Seperti sebelum-sebelumnya, Nichkhun beranjak dari kasurnya yang terpisah dari kasur Wooyoung, membaringkan tubuhnya di samping Wooyoung, memeluk Wooyoung erat dari belakang.
“Tidurlah.”
“Hmm” Wooyoung menggumam, memejamkan matanya. Tak butuh waktu lama Wooyoung tertidur, Nichkhun pun menyusul Wooyoung ke alam mimpi. Entah kenapa Wooyoung akan tidur nyenyak tanpa mimpi buruk jika Nichkhun tidur disampingnya seperti itu.
***
Wooyoung memainkan tangannya di jendela yang berembun, diluar hujan. Wooyoung ingin bermain air, hujan-hujanan. Tapi, ibunya pasti akan melarangnya. Wooyoung hanya bisa menatap luar, melihat bunga yang begitu indah akan titik air yang membasahinya.
“Khun hyung....” Wooyoung menoleh ke belakang tapi Nichkhun yang tadinya bermain robot menghilang.

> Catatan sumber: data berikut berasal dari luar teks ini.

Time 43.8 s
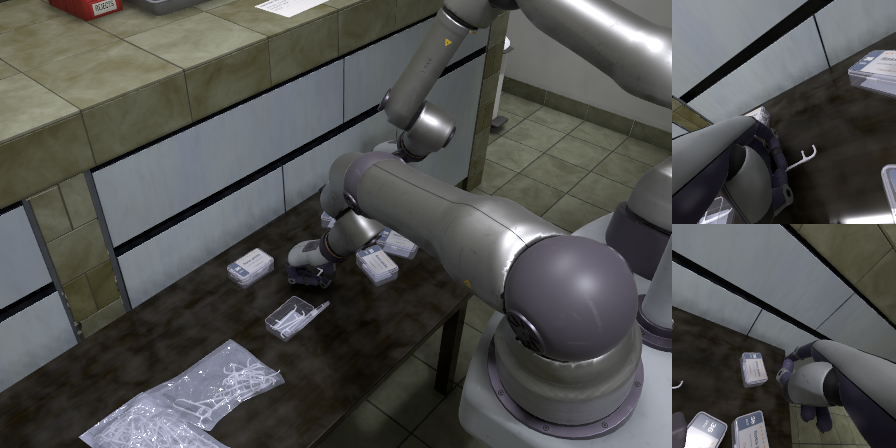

Suara jendela terketuk oleh batu kerikil, dilihatnya Nichkhun sudah ada diluar berpayung merah, melambaikan tangannya meminta Wooyoung cepat turun.
Wooyoung kegirangan, ia pun berlari turun.
“Hyung, bagaimana jika nanti eomma marah?”
“Tenang saja. Kita akan selesai sebelum appa dan eomma pulang.”
“Yeayy.” Wooyoung meloncat-loncat, merasakan bulir-bulir air yang mulai membasahainya. Nichkhun memutar payung merahnya, seiring tubuhnya yang memutar membiarkan hujan juga membasahi tubuhnya. Mereka berlari-lari, saling melempar lumpur, baju putih kini sudah berwarna tanah. Tak cukup disitu, demi menghindari lemparan Wooyoung berlari kearah teras, jadilah lumpur itu membentuk lukisan abstrak di jendela dan pintu rumah mereka serta berceceran di lantai. Oh tak masalah jika mereka akan mendapat hukuman dari eommanya, yang penting sekarang mereka senang.
***
Hari minggu adalah hari yang paling menyenangkan sedunia bagi anak-anak sekolah, pun bagi Wooyoung dan Nichkhun. Bisa bangun siang dan bermain sepuasnya atau nonton film kartun kesayangan. Ketika sudah lelah dan terik matahari tepat pada puncaknya adalah waktu yang tepat untuk menikmati eskrim di bawah pohon besar di taman belakang rumah. Ugh its happy day.